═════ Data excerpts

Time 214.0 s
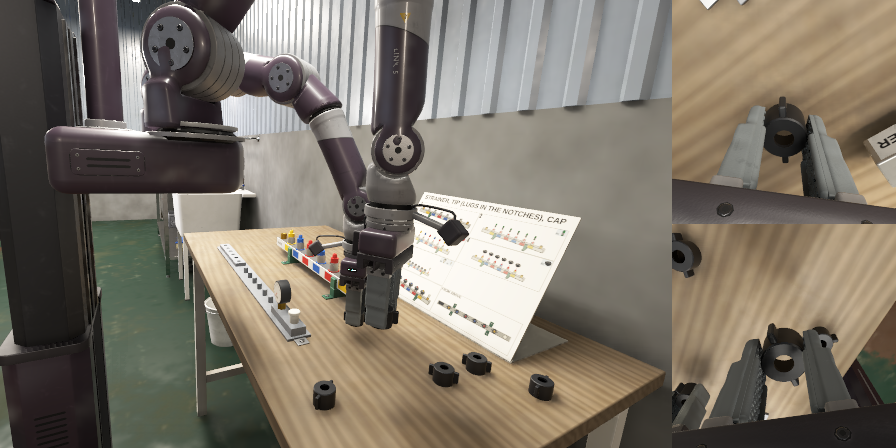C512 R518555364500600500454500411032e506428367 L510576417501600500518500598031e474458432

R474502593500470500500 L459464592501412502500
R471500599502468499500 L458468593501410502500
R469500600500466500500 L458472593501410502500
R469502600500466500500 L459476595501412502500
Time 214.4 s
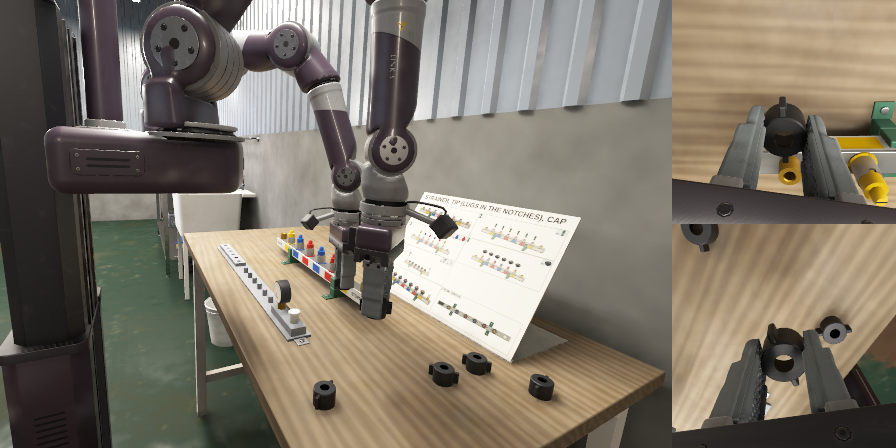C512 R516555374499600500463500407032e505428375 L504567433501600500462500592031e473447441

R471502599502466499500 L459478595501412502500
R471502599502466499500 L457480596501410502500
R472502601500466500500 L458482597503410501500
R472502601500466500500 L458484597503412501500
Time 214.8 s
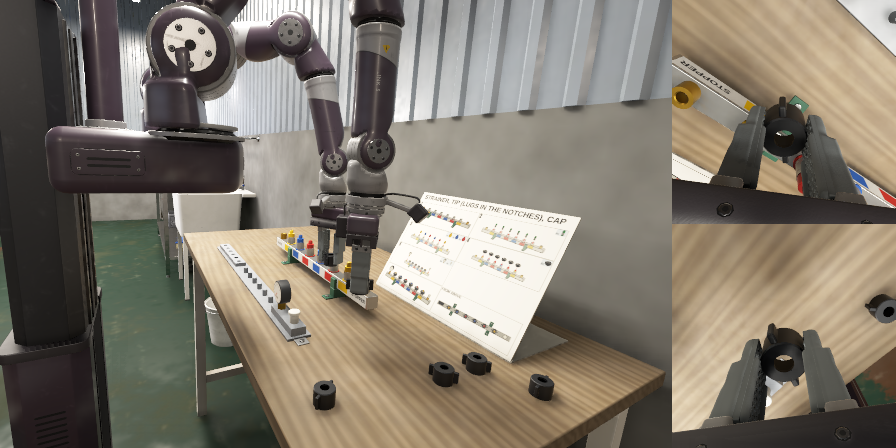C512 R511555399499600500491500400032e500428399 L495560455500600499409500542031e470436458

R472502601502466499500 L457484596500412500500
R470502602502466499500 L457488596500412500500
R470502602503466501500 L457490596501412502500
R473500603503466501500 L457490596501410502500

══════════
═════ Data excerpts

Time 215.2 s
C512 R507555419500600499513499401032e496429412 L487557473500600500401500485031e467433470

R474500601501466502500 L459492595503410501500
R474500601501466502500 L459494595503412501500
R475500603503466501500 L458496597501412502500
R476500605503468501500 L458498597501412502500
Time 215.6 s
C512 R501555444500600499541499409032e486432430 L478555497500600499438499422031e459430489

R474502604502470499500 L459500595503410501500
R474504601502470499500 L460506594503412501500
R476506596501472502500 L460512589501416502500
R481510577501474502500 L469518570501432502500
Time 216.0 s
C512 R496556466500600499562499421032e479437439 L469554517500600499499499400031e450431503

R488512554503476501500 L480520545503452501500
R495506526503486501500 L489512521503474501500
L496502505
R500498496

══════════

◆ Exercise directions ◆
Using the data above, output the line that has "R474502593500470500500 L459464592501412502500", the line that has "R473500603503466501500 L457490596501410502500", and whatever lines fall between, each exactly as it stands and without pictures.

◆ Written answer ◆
R474502593500470500500 L459464592501412502500
R471500599502468499500 L458468593501410502500
R469500600500466500500 L458472593501410502500
R469502600500466500500 L459476595501412502500
Time 214.4 s
C512 R516555374499600500463500407032e505428375 L504567433501600500462500592031e473447441

R471502599502466499500 L459478595501412502500
R471502599502466499500 L457480596501410502500
R472502601500466500500 L458482597503410501500
R472502601500466500500 L458484597503412501500
Time 214.8 s
C512 R511555399499600500491500400032e500428399 L495560455500600499409500542031e470436458

R472502601502466499500 L457484596500412500500
R470502602502466499500 L457488596500412500500
R470502602503466501500 L457490596501412502500
R473500603503466501500 L457490596501410502500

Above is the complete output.